4 ways RMM can strengthen your one-pager
Your RMM platform provides the tools to build a credible, data-backed scope document.
- Export verified dashboard metrics: Pull uptime, alert, and Windows 11 patch compliance reports directly from your RMM. For instance, NinjaOne’s reporting exports Patch Management and Device Health data, providing real proof of uptime and patch compliance for your one-pager.
- Tag features to columns: Align your RMM’s capabilities with your one-pager columns, like NinjaOne’s Auto-remediation workflows and scripted actions linking directly to your “We Manage” column to demonstrate proactive, automated resolutions.
- Embed live metrics: Insert live dashboard widgets or screenshots into your template. NinjaOne, for instance, has real-time dashboard widgets for device health and patch status to provide transparent, live service evidence.
- Archive in client documentation: Store the finalized one-pager within your RMM’s client documentation. NinjaOne has a documentation tool that ensures easy access and serving as a single source of truth for the agreed-upon client scope.

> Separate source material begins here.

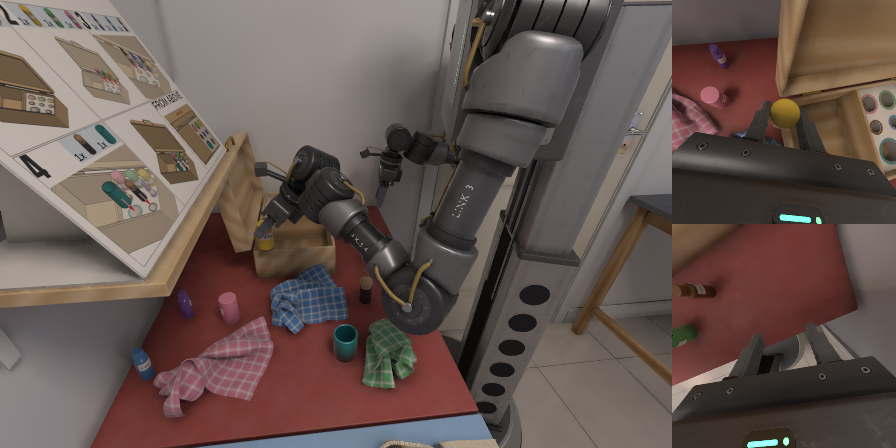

Build data-backed one-pagers with NinjaOne, helping you export real metrics, embed live dashboards, and archive per client for transparency.
→ See how NinjaOne can strengthen your scope
Your “Monitor vs Manage” one-pager: The foundation of client trust
This specific “Monitor vs Manage” IT one-pager transforms client relationships by visually distinguishing monitored alerts from managed resolutions, eliminating guesswork and building transparency.
By implementing this clear two-column structure with real RMM data, specific examples, and a feedback mechanism, you create a living document that demonstrates value and grows with client needs.
This straightforward approach prevents frustration and consistently reinforces your partnership, making this focused one-pager an essential tool for any modern MSP committed to clear communication and trust.